Os autores sugeriram que a grande quantidade de conteúdo negativo na fala durante o sono pode refletir o conteúdo mental negativo dos sonhos no cérebro adormecido.
Mas a relação entre falar durante o sono e sonhos não é clara.
Na década de 1970, estudos encontraram uma relação entre o que as pessoas diziam em voz alta e o que se lembravam de seus sonhos na maior parte do tempo, mas nem sempre de maneiras óbvias.
“É como se a parte que eles estão lembrando e a parte que eles falaram em voz alta não pareçam exatamente iguais”, diz Barrett. “Geralmente há algum relacionamento, mas é muito mais frouxo do que você pode supor.”
Tudo o que você disser não pode ser usado contra você
Embora os sonhadores não possam descartar totalmente a possibilidade de dizer coisas constrangedoras, a boa notícia é que isso não pode ser usado contra eles em um tribunal.

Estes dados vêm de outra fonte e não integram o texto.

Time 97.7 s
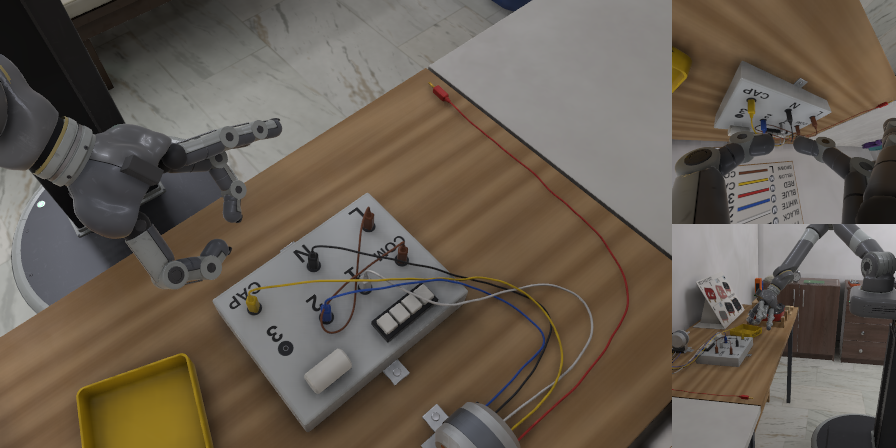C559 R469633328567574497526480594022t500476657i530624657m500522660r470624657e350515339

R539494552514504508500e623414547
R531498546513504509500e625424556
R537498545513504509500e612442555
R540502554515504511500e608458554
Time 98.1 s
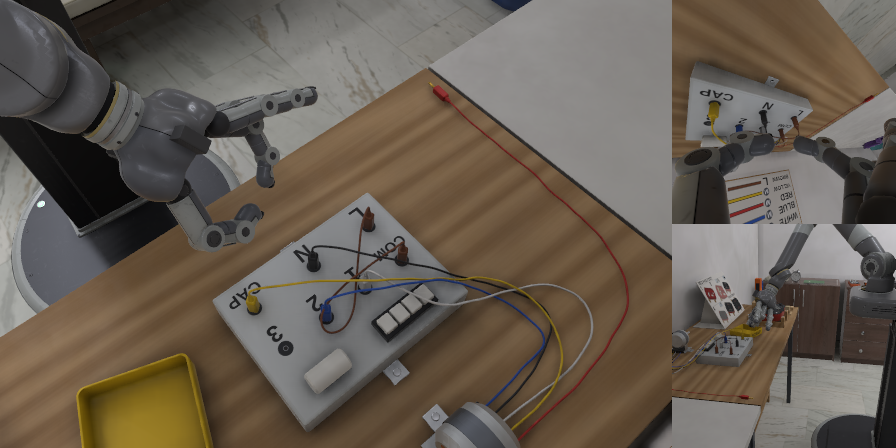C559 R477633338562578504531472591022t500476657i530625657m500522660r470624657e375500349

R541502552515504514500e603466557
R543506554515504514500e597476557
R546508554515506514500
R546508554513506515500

Mark Pressman, que passou quarenta anos como pesquisador clínico do sono e agora trabalha principalmente como especialista forense do sono, diz que falar dormindo foi permitido ocasionalmente como evidência no passado, mas recentemente foi rejeitado no tribunal. E é assim que deve ser, observa Pressman, porque a ciência mostra que falar dormindo não está à altura das regras federais de evidências. “Torna-se uma espécie de evidência de boato que não é admissível no tribunal”, diz ele.
Em 2018, Pressman foi coautor de um artigo criticando o uso de visões desatualizadas e não comprovadas cientificamente sobre a fala durante o sono em processos judiciais. Mas, do ponto de vista científico, mesmo os estudos mais atualizados sobre a fala durante o sono estão envelhecendo - a maioria dos trabalhos foi publicada antes da década de 1980. Barrett e outros estão trabalhando lentamente para mudar isso com mais estudos. Nesse ínterim, pode-se dizer que uma nova fronteira surgiu: o sono falando com os nossos olhos , onde os sonhadores lúcidos respondem às perguntas usando apenas os movimentos dos olhos.